The following issues have been resolved with this release of the PingDirectory Server:
Added the 'listKeysExceedingIndexEntryLimit' argument to the verify-index tool, which enables listing the keys for indexes that have exceeded their index entry limits.
Added the ability to reset user passwords with a single-use, time-limited token that is delivered to the end user through some out-of-band mechanism like SMS or email. After determining the identity of the user for whom the password reset token should be generated, an application can use the new "deliver password reset token" extended operation to cause the server to create and deliver the token to the user. This token can then be provided to the "password modify" extended operation in lieu of the user's current password in order to allow that user to select a new password. Password reset tokens can optionally permit users to reset their passwords even if their account is not usable (for example, because their account is locked or their password is expired).
Added features to allow clients to better determine the set of requirements that the server will impose for user passwords. The get password quality requirements extended operation can be used to retrieve information about the requirements before an attempted password change. Those requirements can be conveyed to the end user, and can potentially be used to enable some types of client-side validation to identify problems with a password before it is sent to the server. The password validation details request control can be included in an add request, a modify request, or a password modify extended request to identify which specific validation requirements may not have been met by the password provided in the request.
Password validators can be configured with user-friendly messages that better describe the constraints that the validator will impose for passwords, and that the validator should return if a proposed password does not satisfy those constraints. The server will generate these messages if they are not provided in the configuration.

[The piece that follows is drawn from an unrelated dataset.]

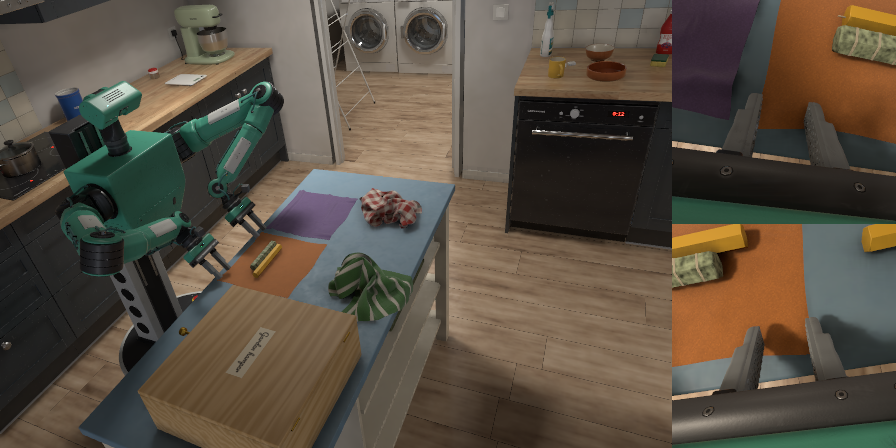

Updated the Configuration API output where properties and their values are listed to include those that are undefined.
The setup tool has been updated to use HTTPS when configuring the HTTP Connection Handler(s). Unsecure HTTP can be enabled post-setup, or by using non-interactive setup.
Updated the server to automatically monitor and report the length of time each operation spends waiting in the work queue before a worker thread can begin to process it.
Updated the local DB backend so that changes to the db-checkpointer-wakeup-interval property no longer require a restart to take effect, and to expose new monitor attributes with useful information about the processing performed by the database cleaner.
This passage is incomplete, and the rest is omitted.